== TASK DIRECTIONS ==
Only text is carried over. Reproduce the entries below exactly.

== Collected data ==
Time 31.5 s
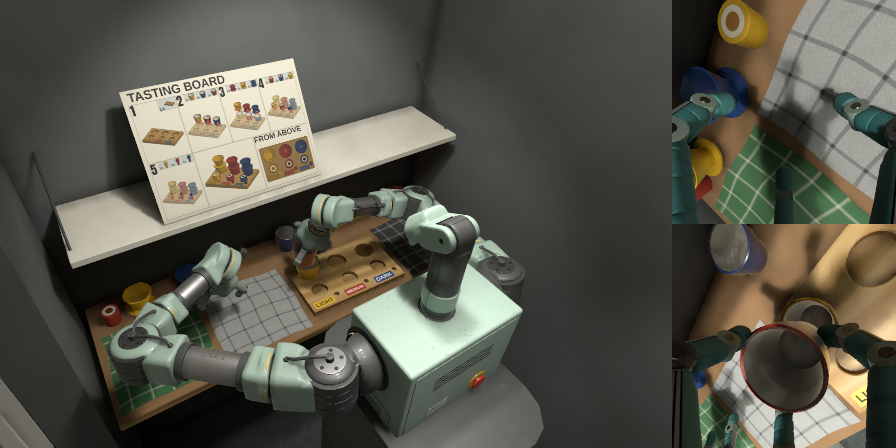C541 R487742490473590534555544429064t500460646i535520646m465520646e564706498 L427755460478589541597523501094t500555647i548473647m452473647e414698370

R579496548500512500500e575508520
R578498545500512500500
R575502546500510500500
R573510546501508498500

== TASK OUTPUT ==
Time 31.5 s
C541 R487742490473590534555544429064t500460646i535520646m465520646e564706498 L427755460478589541597523501094t500555647i548473647m452473647e414698370

R579496548500512500500e575508520
R578498545500512500500
R575502546500510500500
R573510546501508498500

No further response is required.